Taleban free all Korean hostages

tootled BBC Views Online last week, except of course the headline is not quite right. Not all of the hostages were freed, unless you count the two poor souls who were murdered and dumped in ditches as having been ‘freed’ too. Those who clicked on the errant headline did find out, in paragraphs four and five, that:

The Taleban seized the group of 23 last month as they travelled by bus on the main highway from Kandahar to Kabul.

Two male hostages were subsequently killed.

Nice passive BBC reporting on the nice passive Taleban, as if the South Koreans were ‘killed in a road accident’ or somesuch, quite coincidental to their kidnap, rather than brutally and viciously murdered and dumped by their brutal and vicious kidnappers acting in the name of their supposed god.

Later, around 10pm on Saturday, BBC Views Online reported that:

Freed South Koreans return home

But by 6.30am on Sunday, a mere nine edits later, the story was spun into:

Freed S Korean hostages ‘sorry’

…though even after all these ‘revisions’, the article still refers to:

…two colleagues executed by the Taleban.

…which is, as we have noted before (yes you, Robin Denselow, BBC Newsnight), contrary to the BBC’s own BBC News Styleguide (PDF), where page 69, Troublesome words, states:

Execute means to put to death after a legal process.
Terrorists or criminals do not execute people, they
murder them.

You can follow the whole sorry BBC Views Online edit saga, starting with version 1, revision 1 courtesy of the excellent News Sniffer Revisionista service.

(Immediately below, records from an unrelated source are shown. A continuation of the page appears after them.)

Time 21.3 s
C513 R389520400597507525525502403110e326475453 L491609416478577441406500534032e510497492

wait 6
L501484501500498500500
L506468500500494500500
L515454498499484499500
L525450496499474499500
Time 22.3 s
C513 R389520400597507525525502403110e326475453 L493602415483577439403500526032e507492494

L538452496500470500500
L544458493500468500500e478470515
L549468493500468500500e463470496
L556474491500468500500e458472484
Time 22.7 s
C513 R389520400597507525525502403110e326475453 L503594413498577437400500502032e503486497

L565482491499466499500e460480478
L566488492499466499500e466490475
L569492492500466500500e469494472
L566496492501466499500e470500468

Still in Afghanistan, Biased BBC reader Pounce notes another poor BBC Views Online headline, Afghan attack ‘kills civilians’, which is at best ambiguous, at worst downright misleading, since the story itself is:

An attack aimed at a US-led coalition base in Afghanistan has killed at least 10 people…

…in which case the headline could have been Taleban attack ‘kills civilians’. Strange that the supposedly professional journalists at BBC Views Online didn’t think of this obvious improvement to accuracy and clarity.

Thank you to Biased BBC readers Pounce and champagne bottles for their links.

BBC offers Palestinians ‘support’

writes Damian Thompson of the Telegraph on the cash-stricken BBC’s latest use for tellytax cash:

Project Director, Palestinian Territories

‘Support for the Palestinian Media Sector…’ …to increase the level of networking and dialogue between media professionals in the West Bank and Gaza Strip.

As Damian notes, the BBC seems strangely reluctant to “network and dialogue” on the contents of the Balen Report, commissioned by the BBC into its Middle Eastern coverage and then covered up by the BBC at great legal expense to tellytaxpayers.